1E. Condition 1E elicied a higher proportion of irrelevant feedback than 1X (marginal: diff= 0.079 pval= 0.062), a lower proportion of issues than 1A (diff=-0.1, pval=0.003) and a lower proportion suggestions than 1X (marginal: diff=-0.079 pval= 0.062).

How is the quality of feedback submitted via prominent links different?[edit]

To explore how the quality of feedback submitted via prominent links, compared the proportion of useful feedback submitted via the link to the proportion of useful feedback submitted directly via the form at the bottom of the article. Utility by origin shows a minor, insignificant difference in the proportion of useful feedback for both origins in 1A. The error bars are very large around the origin=link for 1A due to the small proportion of feedback submitted via the link (6.0%, n=18). However, the proportion of useful feedback submitted via the link in the 1E condition is significantly lower than that submitted directly via the form (someone: p=0.002, everyone: p=0.027, strict: p=0.029).

To explore this difference in quality, we looked examined both the categorization of feedback submitted via the two origins. Intention & utility by origin for 1E shows the categorization of feedback submitting via the form and link. A chi^2 test across the categories show that substantially more irrelevant issues are submitted via the link than the form (diff=0.133, p=0.031). More questions (diff=0.12, p=0.007) and suggestions (marginal: diff=0.116, p=0.055) were submitted via the form directly as well.
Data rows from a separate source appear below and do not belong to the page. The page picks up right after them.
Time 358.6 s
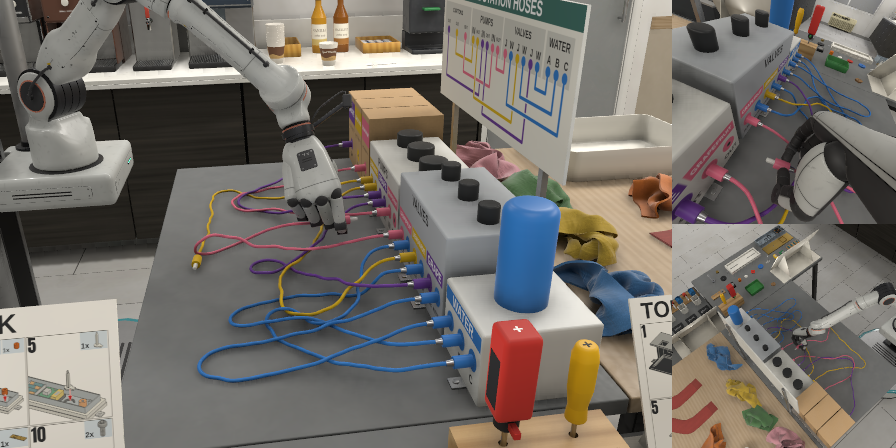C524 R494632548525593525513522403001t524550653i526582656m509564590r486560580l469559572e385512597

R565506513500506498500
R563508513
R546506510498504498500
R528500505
While we hypothesized that this difference could be due to increased usage of the prominent link by anonymous/bad-faith users, our sample included of the feedback from 1E suggests that registered editors favor the prominent link. While 4.7% of the feedback submitted via the link was submitted by registers, we observed that no registered editors submitted feedback via the form, which given our number of observations, suggests a significant difference (diff=0.047, p=0.035). As Utility of prominent link submission by user status shows, we were surprised to observe that the proportion of useful feedback submitted by registered editors was substantially lower than that of anonymous users. However, due to the low number of feedback items submitted by registered editors in this case (n=8) we can't determine if this difference is significant with a chi^2 test.
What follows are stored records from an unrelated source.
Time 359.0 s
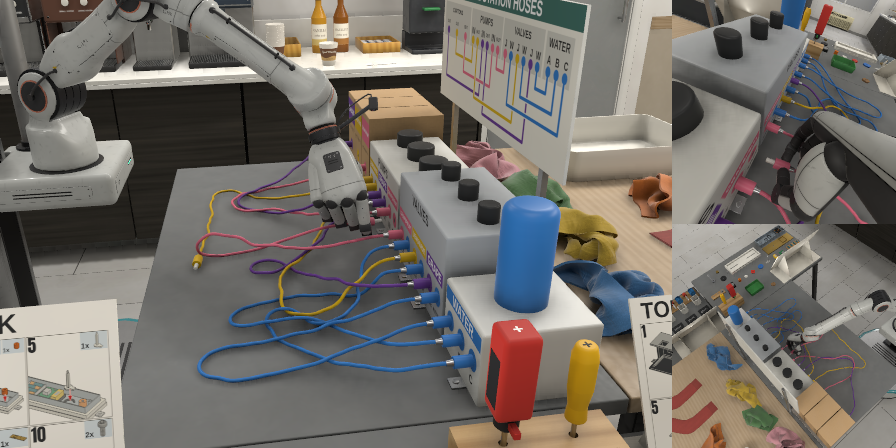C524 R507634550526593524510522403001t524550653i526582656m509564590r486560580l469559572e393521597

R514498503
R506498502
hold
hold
Although these results may appear to suggest that the prominent link in 1E elicits lower quality feedback, the results above show that, overall, the quality of feedback elicited by 1E is consistent with the other two conditions. This suggests that readers who submit useless feedback via the link would have eventually found the form at the bottom of the article and that low quality feedback is more likely to come via the prominent link when it is available. Also worth noting is that more than half of the sampled feedback submitted in the 1E condition was done so through the prominent link (56.3%, n=169), and through our strictest measurement, 32.6% of that feedback is useful.

Conclusion[edit]

The primary motivation for this analysis was to explore the differences in quality of feedback elicited by AFTv5. The research question explored was: When eliciting feedback from a wider range of readers by increasing the prominence of the form, how would quality change. Although it seems only natural to expect that quality would decline when eliciting feedback from a wider audience, and specifically, those readers who would not have otherwise found the feedback interface, that quality would decline. However, the results above offer a strong rejection of that hypothesis. Overall, we found no indication that the quality of feedback changes substantially when eliciting feedback from more reader.
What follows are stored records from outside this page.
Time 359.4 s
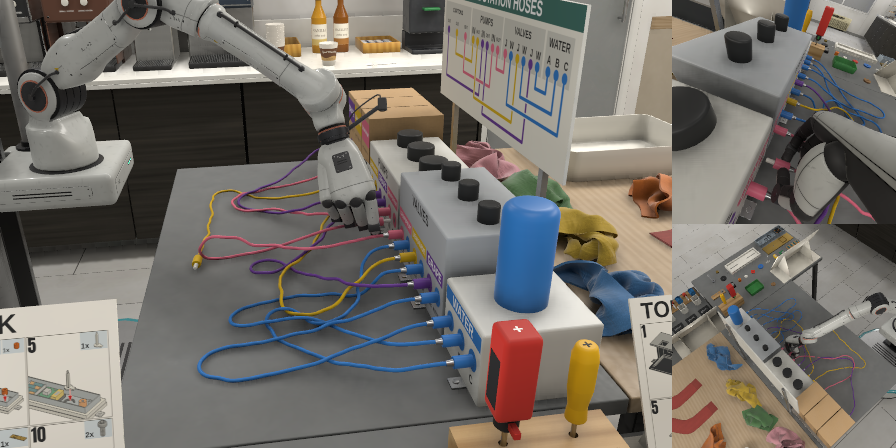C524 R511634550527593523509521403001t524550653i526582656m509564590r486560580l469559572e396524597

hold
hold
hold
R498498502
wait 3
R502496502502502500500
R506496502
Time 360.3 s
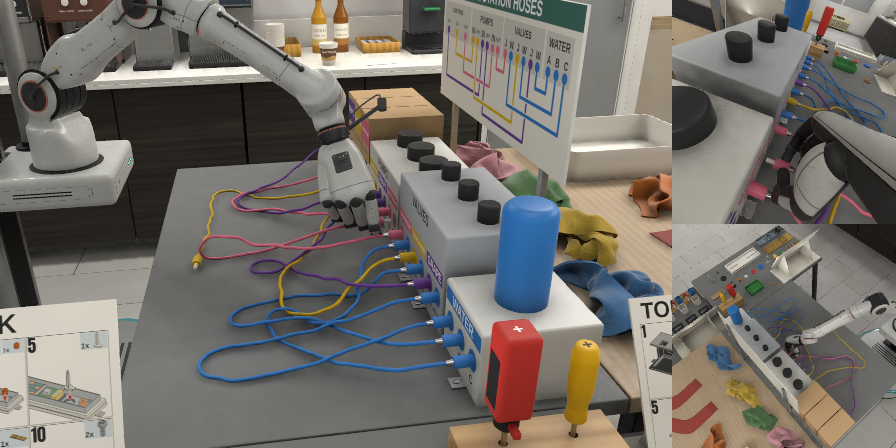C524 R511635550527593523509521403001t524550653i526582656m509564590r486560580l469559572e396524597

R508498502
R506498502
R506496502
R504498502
These results may have wider implications for what it means to elicit wider participation in open contribution systems like Wikipedia. Projects like the Visual Editor, aimed at increasing participation by minimizing technical barriers to new editors, have been criticized (e.g. [1]) over concerns that the new contributions that such a system would elicit would be of lower quality, and therefor, undesirable. Although this experiment did not test the reduction of a technical barrier, it does show that eliciting contributions from a wider array of readers does not reduce the contribution quality which is an important step toward assuaging these concerns.